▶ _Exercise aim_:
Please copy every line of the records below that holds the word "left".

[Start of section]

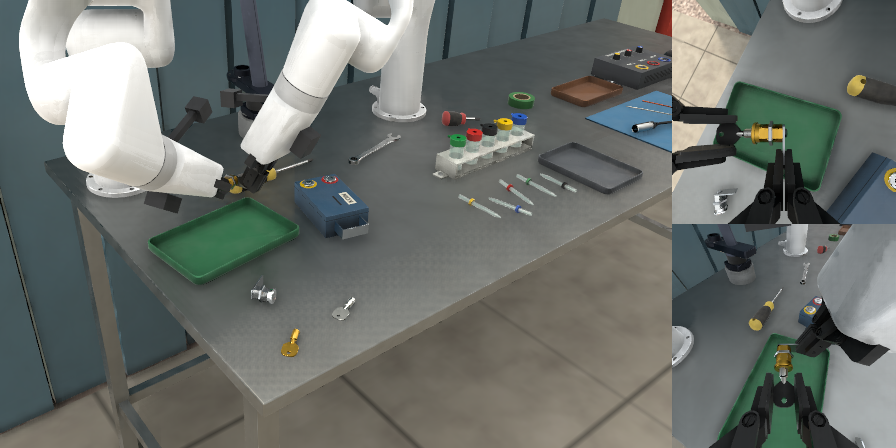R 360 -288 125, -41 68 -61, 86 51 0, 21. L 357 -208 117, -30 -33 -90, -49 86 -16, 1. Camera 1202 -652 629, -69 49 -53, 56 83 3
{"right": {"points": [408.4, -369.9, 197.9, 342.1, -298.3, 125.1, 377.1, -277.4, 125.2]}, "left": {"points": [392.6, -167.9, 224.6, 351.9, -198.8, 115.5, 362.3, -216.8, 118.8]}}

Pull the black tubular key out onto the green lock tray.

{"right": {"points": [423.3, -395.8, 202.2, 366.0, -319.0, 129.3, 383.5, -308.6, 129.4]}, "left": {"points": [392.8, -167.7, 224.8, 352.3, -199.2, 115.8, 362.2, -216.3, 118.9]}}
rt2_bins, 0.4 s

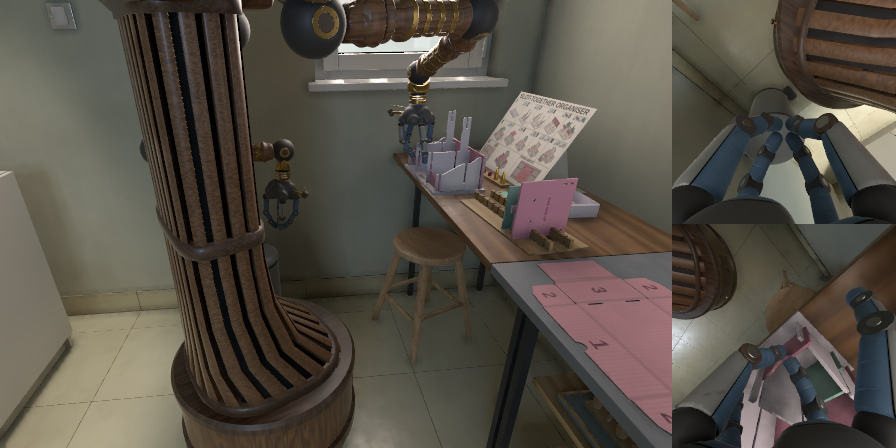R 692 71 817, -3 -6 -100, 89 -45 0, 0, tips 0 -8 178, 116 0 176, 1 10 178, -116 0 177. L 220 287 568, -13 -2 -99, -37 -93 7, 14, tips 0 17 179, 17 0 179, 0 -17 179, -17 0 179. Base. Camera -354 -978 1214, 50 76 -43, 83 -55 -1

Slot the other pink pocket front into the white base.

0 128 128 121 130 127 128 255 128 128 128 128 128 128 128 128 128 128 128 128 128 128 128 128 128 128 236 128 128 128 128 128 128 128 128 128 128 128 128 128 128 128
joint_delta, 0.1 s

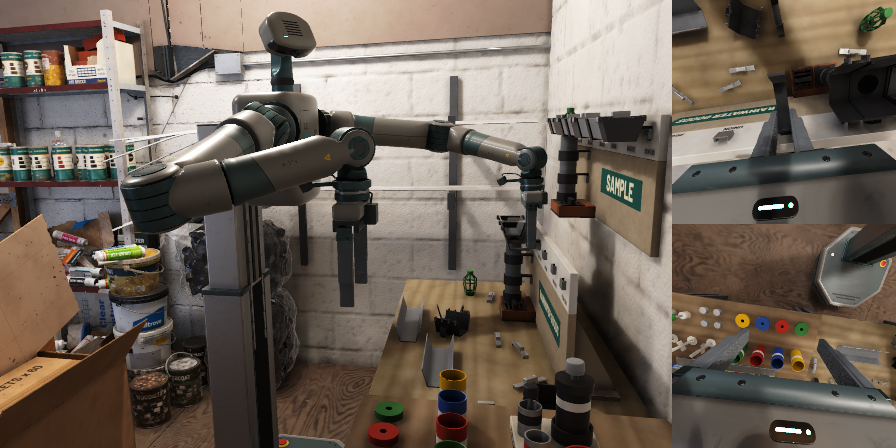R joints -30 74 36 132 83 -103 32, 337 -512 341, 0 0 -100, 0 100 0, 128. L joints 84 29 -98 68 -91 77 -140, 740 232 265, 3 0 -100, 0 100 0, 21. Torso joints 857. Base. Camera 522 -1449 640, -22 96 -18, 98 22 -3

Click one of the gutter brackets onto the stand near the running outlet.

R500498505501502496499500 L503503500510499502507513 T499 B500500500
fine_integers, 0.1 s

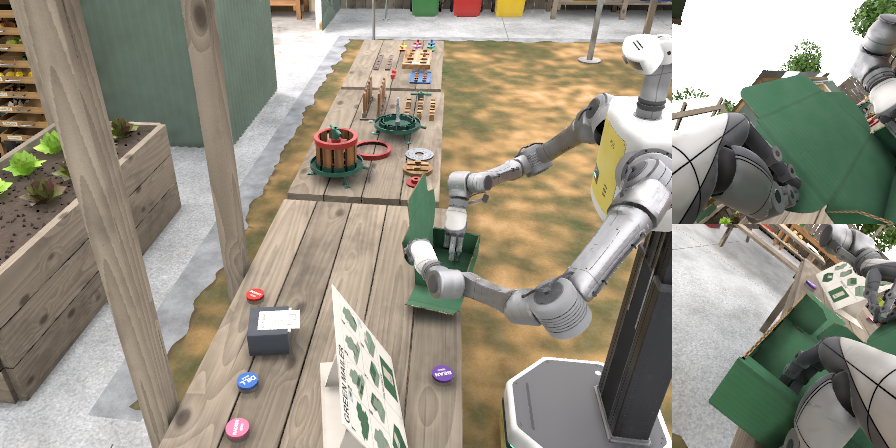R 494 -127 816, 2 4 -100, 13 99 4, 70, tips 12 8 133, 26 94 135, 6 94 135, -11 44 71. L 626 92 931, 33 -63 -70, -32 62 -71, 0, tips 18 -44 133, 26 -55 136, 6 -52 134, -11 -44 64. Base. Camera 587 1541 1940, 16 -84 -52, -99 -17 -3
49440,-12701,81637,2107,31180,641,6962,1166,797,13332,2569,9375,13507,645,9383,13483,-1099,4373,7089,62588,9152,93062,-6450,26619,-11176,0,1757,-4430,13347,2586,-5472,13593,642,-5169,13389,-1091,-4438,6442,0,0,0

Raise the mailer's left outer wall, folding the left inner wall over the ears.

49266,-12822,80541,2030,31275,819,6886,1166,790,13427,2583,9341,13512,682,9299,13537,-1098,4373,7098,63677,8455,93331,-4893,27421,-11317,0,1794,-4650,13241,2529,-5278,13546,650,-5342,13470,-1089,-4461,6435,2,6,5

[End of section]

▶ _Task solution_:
{"right": {"points": [408.4, -369.9, 197.9, 342.1, -298.3, 125.1, 377.1, -277.4, 125.2]}, "left": {"points": [392.6, -167.9, 224.6, 351.9, -198.8, 115.5, 362.3, -216.8, 118.8]}}
{"right": {"points": [423.3, -395.8, 202.2, 366.0, -319.0, 129.3, 383.5, -308.6, 129.4]}, "left": {"points": [392.8, -167.7, 224.8, 352.3, -199.2, 115.8, 362.2, -216.3, 118.9]}}
Raise the mailer's left outer wall, folding the left inner wall over the ears.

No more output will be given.